Cardiorenal interaction and heart failure outcomes. A role for insulin-like growth factor binding protein 2?

INTRODUCTION AND OBJECTIVES: Preliminary results suggest that high circulating insulin-like growth factor binding protein 2 (IGFBP2) levels are associated with mortality risk in heart failure (HF) patients.
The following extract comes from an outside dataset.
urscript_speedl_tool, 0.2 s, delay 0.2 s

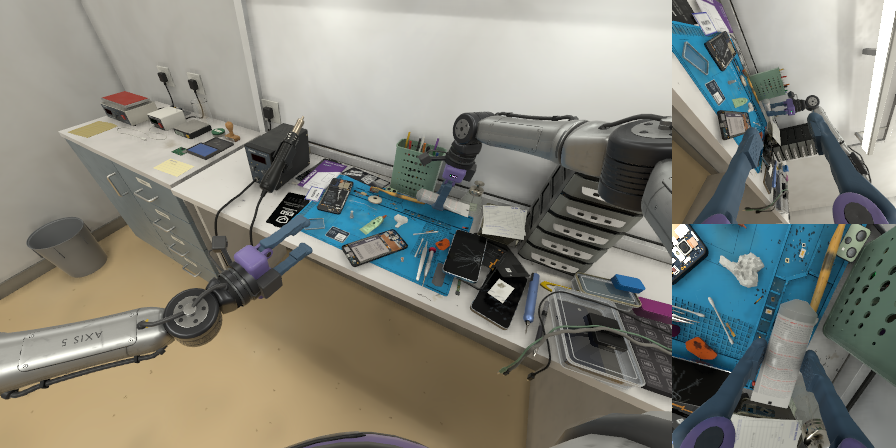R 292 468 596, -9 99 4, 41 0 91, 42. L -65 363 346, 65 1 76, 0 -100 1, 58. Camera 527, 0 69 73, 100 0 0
As IGFBP2 levels are increased in patients with chronic kidney disease (CKD), which is associated with a higher mortality risk in HF patients, we examined whether IGFBP2 is associated with CKD in HF patients, and whether CKD modifies the prognostic value of this protein in HF patients. METHODS: HF patients (n=686, mean age 66.6 years, 32.7% women) were enrolled and followed up for a median of 3.5 (min-max range: 0.1-6) years. Patients were classified as having CKD with decreased estimated glomerular filtration rate (eGFR <60mL/min/1.73 m2) or as having CKD with nondecreased eGFR (≥ 60mL/min/1.73 m2). Serum IGFBP2 was detected by ELISA. RESULTS: IGFBP2 was increased (P <.001) in CKD patients with decreased eGFR (n=290, 42.3%) compared with patients with nondecreased eGFR. IGFBP2 was directly associated with NT-proBNP (P <.001) and inversely associated with eGFR (P <.001), with both associations being independent of confounding factors. IGFBP2 was directly and independently associated with cardiovascular and all-cause death (P <.001) in the whole group of patients, but showed a stronger association with cardiovascular death in CKD patients with decreased eGFR (P for interaction <.05), improving risk prediction in these patients over clinically relevant risk factors. CONCLUSIONS: Serum IGFBP2 is associated with impaired renal function and prognosticates cardiovascular death in patients with HF and CKD with decreased eGFR. Thus, there is an effect modification of CKD on circulating IGFBP2 and on its association with cardiovascular mortality in HF patients.